Kartonier udaje, że taka nawierzchnia sprawia mu radość, jednak gdy tylko pojawia się możliwość zjazdu w teren jest tam pierwszy. Mimo, że trzeba trochę pchać rower.


Za Nowym Światem zaczyna się długi, ale łagodny podjazd na Gaiki, z których to, przez Groniczki pędzimy na Hrobaczą Łąkę.


Zjazd przed Przełęczą U Panienki to hardokorowa, wysypana kamieniami rynna, lub ciekawa korzenna ścieżka. Robert wybiera to drugie.


Szczęsny leci na złamanie karku środkiem, po największych kamlotach.


Kamil drobi bokiem, ale po chwili odpuszcza. Pamiętam swój zjazd tędy na sztywniaku, wcale mu się nie dziwię...


Końcówka ścieżki będącej alternatywą dla rynny to sekcja sporych mocno poskręcanych korzeni i spory uskok. Na zdjęciu Atom podczas pierwszej próby przejazdu ;)


Druga próba...


Trzecia próba. Zawziął się, ale skutecznie.


Koniec korzeni, ale droga niebawem się urwie...


O właśnie. Aby nie nabrać zbyt dużej prędkości, kolega wspomaga w specyficzny sposób pracę hamulców...


Jednak udaje się! Nie do końca czysto, ale co tam. Szacunek dla Atoma, objechał nas tam na sztywniaku ;)


Na Hrobaczej kolejny już dziś popas. Uwieczniam Kartoniera, który z nieukrywanym zdziwieniem i rozczarowaniem ogląda puszkę, w której nie ma jego ulubionego, złocistego izotoniku... ;)


Po posileniu się (polecam bigos) jedziemy na chwilę na szczyt podziwiać widoki. Widać sporo, ale płasko tam jest, że aż strach.


A jednak nie do końca płasko. Daleko na horyzoncie majaczą jakieś pasma górskie. Ktoś może mi powiedzieć co to jest?


Przerwa nieoczekiwanie się wydłuża, Szczęsny w schronisku zjadł tyle, że teraz, pomimo ciśnienia 3 barów, złapał snejka przy wjeżdżaniu na platformę widokową...


Jest więc czas na kolejne fotki. To zdjęcie cykał chyba Robert, nie wierzcie podpisowi ;) Ja tylko obrabiałem...


W czasie gdy Szczęsny zmienia dętkę, my oddajemy się małym przyjemnościom w postaci małych skoków z platformy widokowej na ziemię, Mało tam miejsca było na rozpęd, bez mocnego pedalkicka skok wyglądał właśnie tak.

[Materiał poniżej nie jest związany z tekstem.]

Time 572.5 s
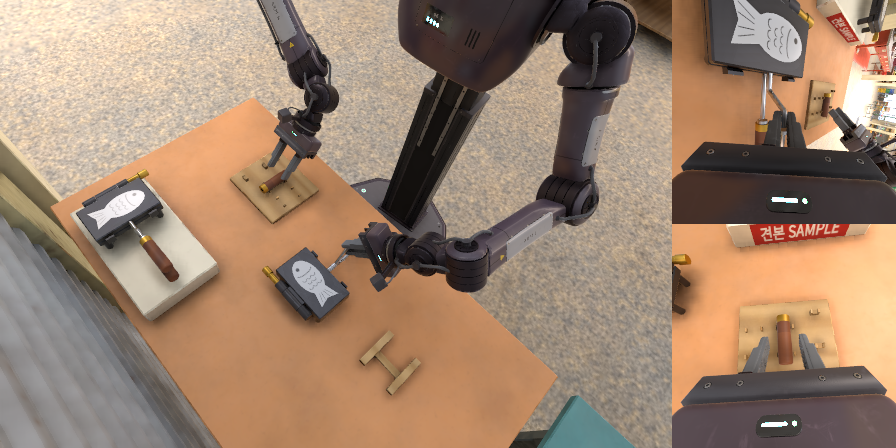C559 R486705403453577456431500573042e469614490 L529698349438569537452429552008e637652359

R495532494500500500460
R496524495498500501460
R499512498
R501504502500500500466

Z Hrobaczej leniwym tempem wleczemy się z powrotem na Gaiki, gdzie udaje nam się spotkać się z Harrym. Wspólnie zabieramy się za niebieski szlak z Gaików - serię bardzo ciasnych agrafek. Zabawa jest przednia.


Agrafki zamieniają się w wąskiego singla, który wije się po zboczu i kończy taką właśnie stromą ścianką. Wiem, że nie widać stromizny.


Tu może nieco bardziej. Szlak robi się potem zdecydowanie mniej techniczny, ale nadal jedzie się przyjemnie. Koniec końców leśna droga zamienia się w asfalt, którym (na szczęście niemal non stop w dół) jedziemy do Bielska na pociąg powrotny...

Galeria okiem Kartoniera: http://kartonier.lap.pl/gallery/album/5363552990201822817

Do następnego! :)

Komentarze (6)

Niesamowite fotki! Czuje się, trochę, jakbym tam z Wami skakał...

rammzes 08:28 sobota, 6 lutego 2010

Aż się miło oglądało rower+góry :D:D

DARIUSZ79 07:11 sobota, 6 lutego 2010

dzięki wielkie :)

foxiu 02:01 sobota, 6 lutego 2010

gratule Foxiu za 1 miejsce w foto BB :)

sebas 02:01 sobota, 6 lutego 2010

Ciekawe zdjęcie główne :D ponoć (tak zapewnia Masta W, nasz alpejski explorer) na Nordwand najlepsi austriaccy freeriderzy używają dokładnie takiej samej techniki hamowania na najstromszych odcinkach (dupa o oponę ;)

sebas 02:01 sobota, 6 lutego 2010

Fajna wycieczka, hamowanie dupą niezłe :D

Jakbyśmy wiedzieli (wiem, nie zaglądam na forum) to chętnie też byśmy się wybrali :P A tak tylko uciekł nam pociąg do Zwardonia i tyle było z naszej wycieczki.